7. A rectangle's area is 16 and its length is four times its width. What is its width?
ANSWERS
1. The first equation is A + B = 80/2 = 40. The second equation is A = B + 6. Substitute the second equation into the first to get B + 6 + B = 40. So 2B = 40 - 6 = 34, so B = 17 points and A = 23 points. To check, see that 17 + 23 = 40 and that 23 - 17 = 6.
2. Let m equal the number of men, and w equal the number of women. So m plus w equals 39 (the first equation) and m equals 3w minus 1 (the second equation. Solve the two equations (with two unknowns) by substitution. w = 39 - m. So m = 3(39 - m) -1. m= (117 - 3m) - 1 = 116 - 4m. So 3m = 116, and m = 29. Therefore w = 10. 20 men and 10 women.
3. Let a = the monthly salary of A and let b = the monthly salary of b. We know that a + b = $4680. We also know that a = b + $520. Therefore b = a - $520. Substitute this into the first equation to get a + (a - $520) = $4680, so 2a - $520 = $4680, 2a = $4680 + $520 = $5200, so a = $5200/2 = $2600. Check to be sure that b = $2600 - $520 = $2080, and that $2600 + $2080 = $4680.
4. Let q = the number of rolls of quarters, and let d = the number of rolls of dimes. You know that q + d = 11. You also know that 25q + 5d = 90. Solve by substitution, putting d = 11 - q into the second equation.
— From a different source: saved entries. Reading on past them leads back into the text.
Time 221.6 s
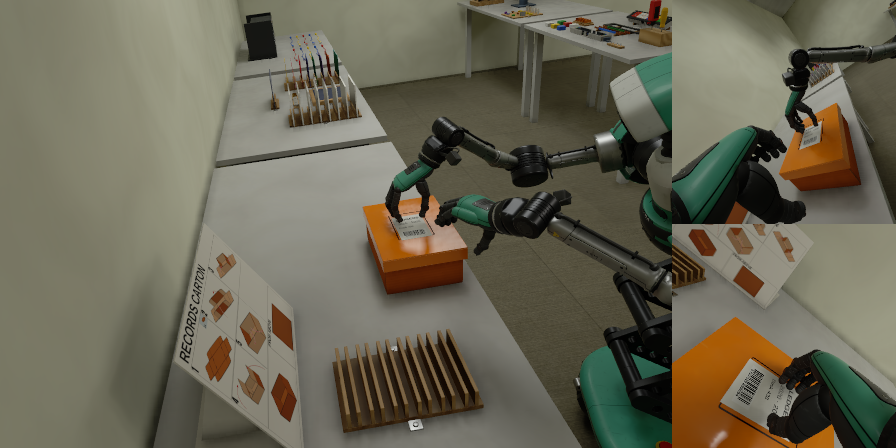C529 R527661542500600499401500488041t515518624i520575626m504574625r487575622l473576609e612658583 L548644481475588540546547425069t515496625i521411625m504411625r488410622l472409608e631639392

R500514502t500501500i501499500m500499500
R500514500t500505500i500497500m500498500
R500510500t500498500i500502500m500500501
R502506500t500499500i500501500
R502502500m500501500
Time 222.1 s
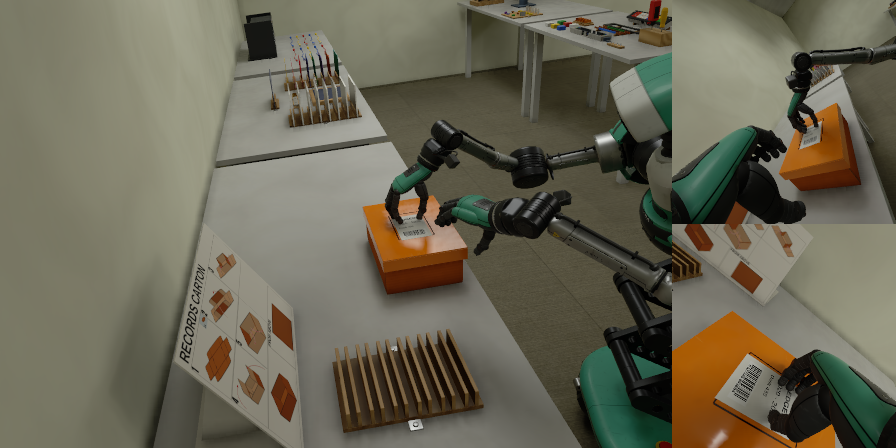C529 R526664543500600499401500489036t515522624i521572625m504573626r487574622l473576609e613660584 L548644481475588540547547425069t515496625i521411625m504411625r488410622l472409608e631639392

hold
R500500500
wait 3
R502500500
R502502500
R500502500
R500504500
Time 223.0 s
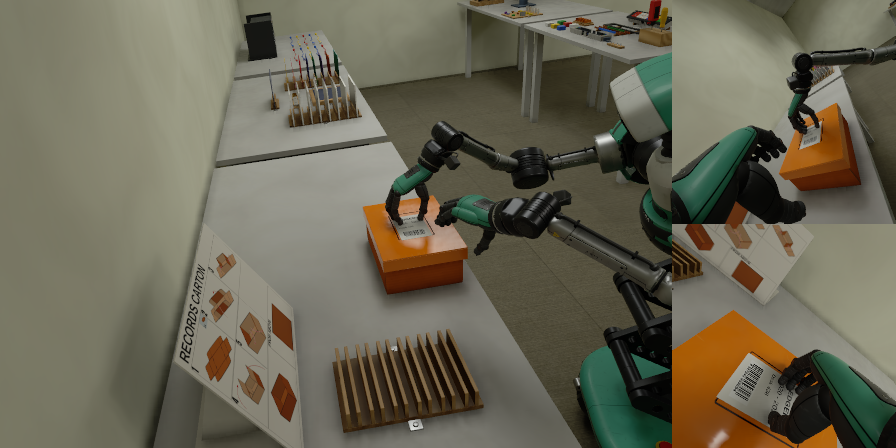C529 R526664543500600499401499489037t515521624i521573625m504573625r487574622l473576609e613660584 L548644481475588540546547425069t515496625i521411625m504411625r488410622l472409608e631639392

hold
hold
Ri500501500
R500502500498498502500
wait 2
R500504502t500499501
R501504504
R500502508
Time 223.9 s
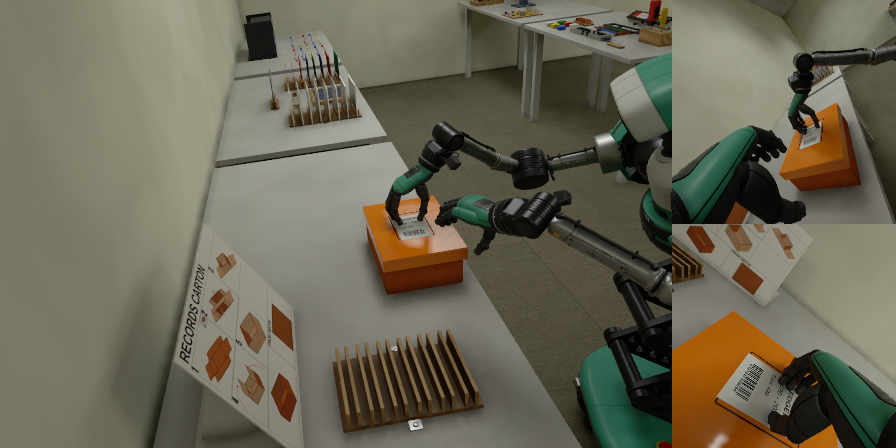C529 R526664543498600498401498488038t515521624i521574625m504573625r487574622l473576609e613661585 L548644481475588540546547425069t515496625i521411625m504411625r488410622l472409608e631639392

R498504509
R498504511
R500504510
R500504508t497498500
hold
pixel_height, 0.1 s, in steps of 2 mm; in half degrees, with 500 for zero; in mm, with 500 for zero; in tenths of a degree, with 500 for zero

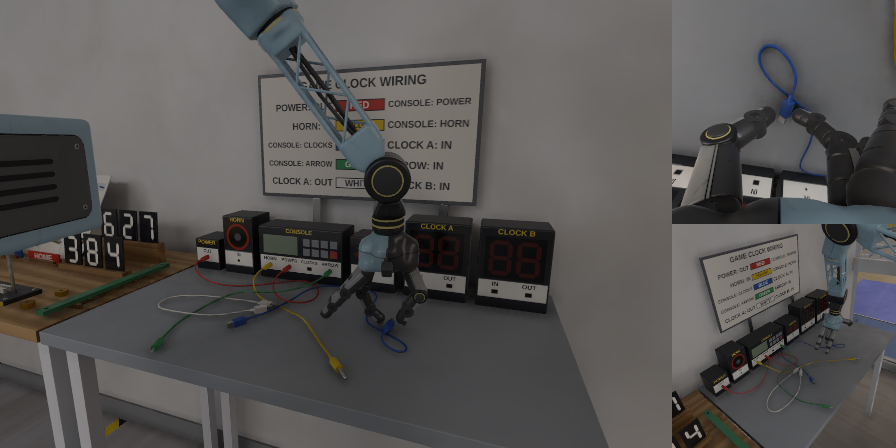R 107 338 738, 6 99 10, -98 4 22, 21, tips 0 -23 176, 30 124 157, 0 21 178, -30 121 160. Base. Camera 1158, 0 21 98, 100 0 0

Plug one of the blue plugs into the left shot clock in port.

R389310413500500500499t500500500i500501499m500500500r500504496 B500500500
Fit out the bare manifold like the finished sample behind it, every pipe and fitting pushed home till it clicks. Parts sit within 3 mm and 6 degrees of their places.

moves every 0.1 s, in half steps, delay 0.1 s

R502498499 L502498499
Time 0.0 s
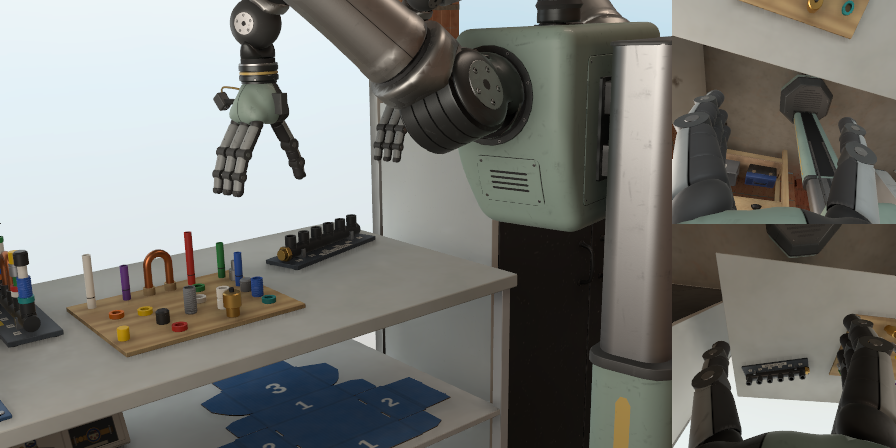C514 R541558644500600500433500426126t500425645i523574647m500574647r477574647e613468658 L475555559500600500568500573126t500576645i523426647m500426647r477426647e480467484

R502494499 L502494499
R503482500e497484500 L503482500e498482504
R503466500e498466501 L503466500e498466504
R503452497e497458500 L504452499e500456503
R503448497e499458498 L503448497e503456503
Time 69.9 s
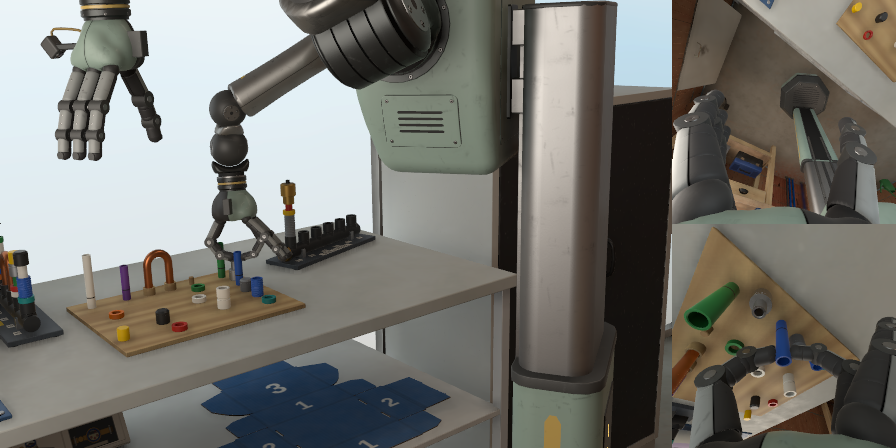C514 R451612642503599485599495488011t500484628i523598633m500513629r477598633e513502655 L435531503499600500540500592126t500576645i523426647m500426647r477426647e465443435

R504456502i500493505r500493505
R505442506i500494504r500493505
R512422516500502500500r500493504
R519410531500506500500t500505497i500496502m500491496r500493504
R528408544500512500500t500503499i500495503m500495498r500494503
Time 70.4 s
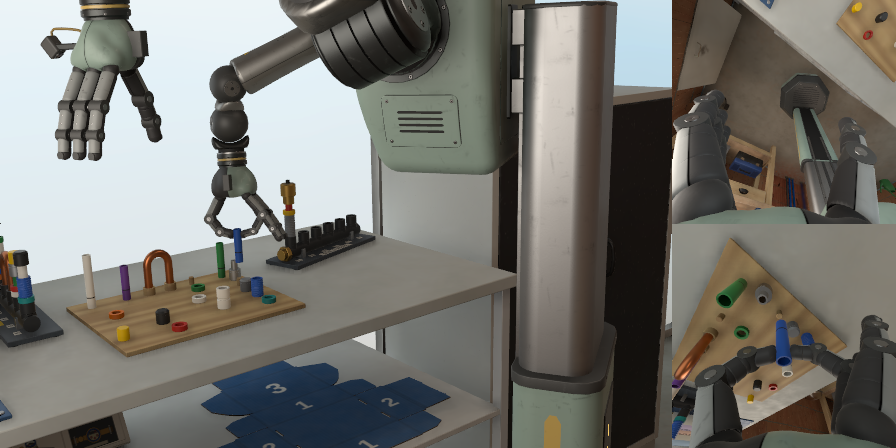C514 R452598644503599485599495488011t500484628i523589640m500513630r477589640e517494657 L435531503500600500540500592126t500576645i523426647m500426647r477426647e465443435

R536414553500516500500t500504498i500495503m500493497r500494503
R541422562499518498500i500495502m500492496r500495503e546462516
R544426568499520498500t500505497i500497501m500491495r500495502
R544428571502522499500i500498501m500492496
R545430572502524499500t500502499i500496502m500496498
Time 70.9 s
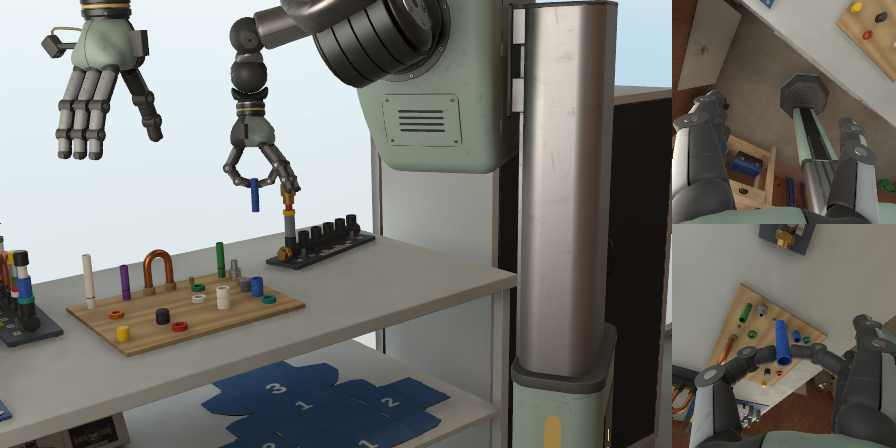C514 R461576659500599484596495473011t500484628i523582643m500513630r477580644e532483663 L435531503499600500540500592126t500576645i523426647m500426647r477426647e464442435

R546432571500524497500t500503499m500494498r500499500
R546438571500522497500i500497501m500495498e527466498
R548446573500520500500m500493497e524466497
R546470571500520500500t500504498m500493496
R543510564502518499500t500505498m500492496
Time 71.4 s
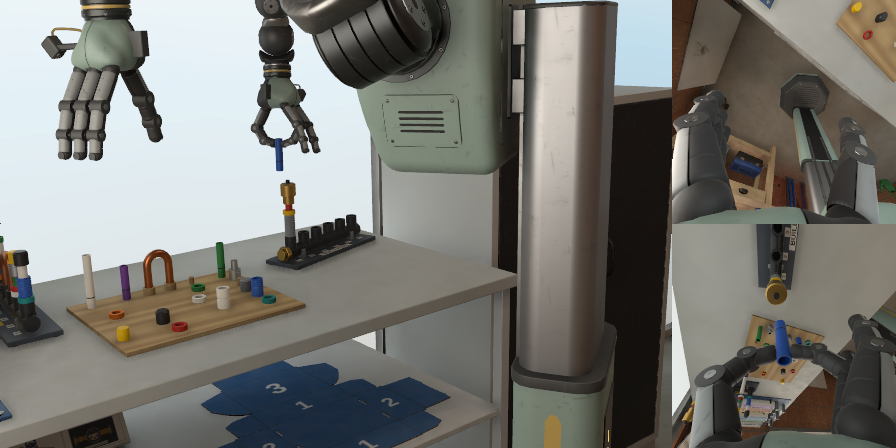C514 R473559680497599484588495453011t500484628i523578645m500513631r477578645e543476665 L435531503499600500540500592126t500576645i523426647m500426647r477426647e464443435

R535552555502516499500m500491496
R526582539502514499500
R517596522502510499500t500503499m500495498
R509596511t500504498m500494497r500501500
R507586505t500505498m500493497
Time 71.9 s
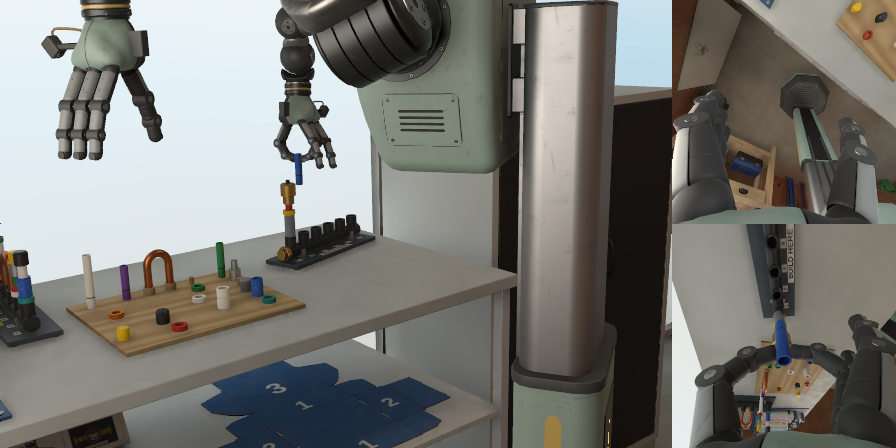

The answer is that you have 9 rolls of quarters and 2 rolls of dimes.
5. Set up two equations: A = B + 8 and B = C/2. You know that C = 10, so B = C/2 = 5. Substitute B into the first equation to get A = 5 + 8 = 13. A has worked with you for 13 years.
6. Let q be your monthly quota. Let a be your sales in the first week Let b be your sales in the second week. Let d be the difference you have to sell during the rest of the month. You know that d = q - a - b. You know that b = 2a = $4000. Substitute this value for b, $4000, into the first equation to get d = $10,000 - $2000 - $4000 = $6000.
7. A = LW = 16. L = 4W. Substituting the second equation into the first gives A = 4W². Therefore W² = 4 and W=2.